What is clear is that the case against Magbanua and Garcia is complex, and the circumstances around Markel's murder are convoluted. Attorneys have said they expect the trial to last several weeks, and they have spent months wrangling over evidence. More recently, attorneys have haggled over witnesses: In June, the judge hearing the case ordered Wendi Adelson to be deposed by the defense—reversing an earlier decision to protect her from questioning. Prosecutors have not indicted that Wendi was involved in the murder.

Markel—who was a rising star in the legal academy, due in part to founding PrawfsBlawg—was shot in the head in his driveway on July 19, 2014, and died the following day. He and Wendi Adelson had divorced in 2012 but were still wrangling in court over their two children at the time. Dan had recently asked a judge to prohibit Donna Adelson from having unsupervised visitation with the couple's boys on the grounds that she was saying disparaging things about him in their presence. (Wendi Adelson has since changed the boys' last name to Adelson from Markel, and Dan Markel's parents have not seen the boys in more than three years.)

The case seemed to have gone cold until 2016, when police arrested Garcia and Rivera.
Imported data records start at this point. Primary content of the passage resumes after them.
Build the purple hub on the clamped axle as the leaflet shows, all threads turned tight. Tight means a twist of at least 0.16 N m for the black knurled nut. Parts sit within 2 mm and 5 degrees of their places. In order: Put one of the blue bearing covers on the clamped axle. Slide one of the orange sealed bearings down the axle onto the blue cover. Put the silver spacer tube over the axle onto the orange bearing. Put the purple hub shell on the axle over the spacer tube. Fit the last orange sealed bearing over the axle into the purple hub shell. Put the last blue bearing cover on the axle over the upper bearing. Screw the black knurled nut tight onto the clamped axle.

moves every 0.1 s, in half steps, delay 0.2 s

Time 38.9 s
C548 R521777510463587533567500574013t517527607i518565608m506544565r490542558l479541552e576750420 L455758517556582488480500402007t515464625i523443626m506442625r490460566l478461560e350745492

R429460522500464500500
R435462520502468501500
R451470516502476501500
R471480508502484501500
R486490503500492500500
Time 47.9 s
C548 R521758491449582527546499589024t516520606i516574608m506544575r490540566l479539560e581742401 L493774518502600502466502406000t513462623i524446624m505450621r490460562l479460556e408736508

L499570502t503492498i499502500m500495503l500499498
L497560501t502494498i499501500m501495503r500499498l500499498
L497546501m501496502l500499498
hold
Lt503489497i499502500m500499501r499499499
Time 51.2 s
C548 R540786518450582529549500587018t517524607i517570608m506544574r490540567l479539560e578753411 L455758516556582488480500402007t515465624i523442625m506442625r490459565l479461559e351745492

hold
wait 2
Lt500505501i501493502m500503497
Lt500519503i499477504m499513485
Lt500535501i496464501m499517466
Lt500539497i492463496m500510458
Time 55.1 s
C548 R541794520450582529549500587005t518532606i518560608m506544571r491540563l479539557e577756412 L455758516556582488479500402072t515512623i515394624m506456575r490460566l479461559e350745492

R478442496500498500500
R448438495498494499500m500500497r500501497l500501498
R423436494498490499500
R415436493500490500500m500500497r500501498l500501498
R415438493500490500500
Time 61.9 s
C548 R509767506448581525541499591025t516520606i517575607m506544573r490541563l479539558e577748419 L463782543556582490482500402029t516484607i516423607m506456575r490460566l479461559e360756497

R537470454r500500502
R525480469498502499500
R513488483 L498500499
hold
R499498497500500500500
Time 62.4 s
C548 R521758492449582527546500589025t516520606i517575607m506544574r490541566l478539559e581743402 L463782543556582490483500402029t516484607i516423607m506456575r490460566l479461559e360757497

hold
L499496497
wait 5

They used toll booth camera footage to track the duo's journey from Miami to Tallahassee in a light- colored Prius, a lead provided by a witness on the day of the shooting. They also had surveillance footage of the Prius tailing Markel the morning he was killed.

Rivera, a member of the Latin Kings gang, pleaded guilty to second-degree murder in October of 2016 and received a seven-year sentence to be served in addition to a 12-year prison sentence that he is currently serving on unrelated charges. He told police that Garcia pulled the trigger and that Magbanua was involved in the plot—for which they were to be paid $100,000—but could not identify the source of the money.

That remains the crux of the matter, as Solomon sees it.

"I have faith in the police department and state attorney's office that they will ultimately indict Donna and Charlie Adelson, with as much evidence as they have," he said. "Not just for people like me who know and care about Dan and his boys, but I just think this is an important test for our legal system. Can rich people get away with murder just by paying other people to take the fall?"